Ce n’était pas un bleu.
Autant Monsieur Pierson était doux, patient, autant Monsieur Minair, c’était dans son tempérament, était plus brutal, dans les commandements, comme s’il parlait à des soldats. Je me souviens, à la musique de Vauvert, nous n’étions pas des professionnels, moi, j’allais labourer, un autre faisait le maçon, on n’avait pas les doigts souples comme il le fallait. Quand il y avait un passage qui devait être exécuté finement, piano, on jouait trop fort, alors, il tapait, il arrêtait brusquement : « Et non, c’est pas ça, vous jouez… on dirait un sac de patates qui dégringole l’escalier ». Ça nous faisait rire mais lui, il ne riait pas. « Allez, reprenons ! » et à force, on arrivait un peu à faire ce qu’il voulait. Peut-être pas à 100 % mais, on y arrivait quand même.
L’évolution du répertoire, des modes et des pratiques musicales
Pendant des décennies, de 1900 aux années 1970, le répertoire de l’Association musicale n’a pratiquement pas changé, on jouait de la musique d’harmonie et beaucoup de morceaux classiques, des ouvertures de La Chauve-souris, de Carmen, puis des fantaisies sur des opérettes… Monsieur Minair, fût le premier à nous faire découvrir des musiques un peu plus modernes avec des rythmes différents comme Un Américain à Paris de Gershwin, par exemple ou des comédies musicales.

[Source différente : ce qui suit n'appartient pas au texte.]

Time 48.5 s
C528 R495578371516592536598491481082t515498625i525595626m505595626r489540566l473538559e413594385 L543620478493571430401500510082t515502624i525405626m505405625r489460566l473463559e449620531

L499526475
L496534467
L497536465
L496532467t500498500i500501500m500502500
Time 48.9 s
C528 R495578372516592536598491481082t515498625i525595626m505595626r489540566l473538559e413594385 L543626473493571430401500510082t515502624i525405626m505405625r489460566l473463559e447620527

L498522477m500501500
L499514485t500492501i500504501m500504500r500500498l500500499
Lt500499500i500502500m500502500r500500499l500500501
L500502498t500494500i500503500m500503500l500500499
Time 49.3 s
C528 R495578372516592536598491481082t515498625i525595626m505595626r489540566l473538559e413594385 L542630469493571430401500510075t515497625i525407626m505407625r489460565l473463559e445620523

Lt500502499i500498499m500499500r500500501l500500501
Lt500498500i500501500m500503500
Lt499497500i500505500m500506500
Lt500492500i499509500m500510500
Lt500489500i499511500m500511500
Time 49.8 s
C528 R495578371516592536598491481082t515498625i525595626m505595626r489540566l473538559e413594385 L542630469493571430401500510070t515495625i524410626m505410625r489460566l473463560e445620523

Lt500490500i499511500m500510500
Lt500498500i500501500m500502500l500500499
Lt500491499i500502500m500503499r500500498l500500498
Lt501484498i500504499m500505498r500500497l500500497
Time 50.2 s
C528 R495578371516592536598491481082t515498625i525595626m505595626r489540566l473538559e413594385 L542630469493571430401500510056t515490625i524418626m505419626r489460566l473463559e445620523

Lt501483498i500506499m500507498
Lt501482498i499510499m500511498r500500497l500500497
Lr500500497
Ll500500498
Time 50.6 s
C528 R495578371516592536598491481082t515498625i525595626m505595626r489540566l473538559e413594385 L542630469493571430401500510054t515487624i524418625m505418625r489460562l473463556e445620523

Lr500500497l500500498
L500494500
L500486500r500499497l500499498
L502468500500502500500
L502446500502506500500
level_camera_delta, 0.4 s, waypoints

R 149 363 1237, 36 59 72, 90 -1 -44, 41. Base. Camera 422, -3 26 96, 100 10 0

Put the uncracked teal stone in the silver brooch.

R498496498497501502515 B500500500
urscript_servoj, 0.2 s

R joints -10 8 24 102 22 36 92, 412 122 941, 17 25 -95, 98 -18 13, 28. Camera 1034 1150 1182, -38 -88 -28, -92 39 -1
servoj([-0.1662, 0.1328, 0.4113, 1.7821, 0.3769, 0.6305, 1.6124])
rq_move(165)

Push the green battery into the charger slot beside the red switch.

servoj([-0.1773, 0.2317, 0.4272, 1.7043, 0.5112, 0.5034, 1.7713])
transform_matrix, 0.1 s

Avec l’évolution des courants musicaux, le jazz, puis le rock et la pop, mais aussi l’engouement pour les musiques festives, les bandas, les peñas, les jeunes ont été attirés par d’autres pratiques. Peu à peu, ils ont délaissé les rangs de l’Association musicale.
À la fin des années 80, la situation est devenue difficile. Les anciens disparaissaient, les nouvelles recrues se faisaient rares, il manquait des musiciens, on était obligé de demander des renforts à Saint-Gilles, certains venaient d’Alès. On ne pouvait quand même pas se présenter à huit ou dix lors des défilés.
En mars 1989, vu le contexte, nous nous sommes résolus, non sans regrets, à mettre fin à la belle histoire de l’Association musicale.
90 ans d’existence et de belles heures de gloire, l’Association musicale a marqué la vie culturelle vauverdoise du XXème siècle. Et au-delà, elle a été une formidable aventure humaine faite de rencontres, de partage et d’amitié.
Si les femmes et les hommes passent, si les associations naissent et disparaissent, la musique reste omniprésente et continue de se transmettre de génération en génération. Aujourd’hui, c’est l’École intercommunale de musique de Petite Camargue qui porte haut le flambeau de la musique sur ce territoire. Une véritable institution qui va fêter ses 30 ans, le 29 juin prochain.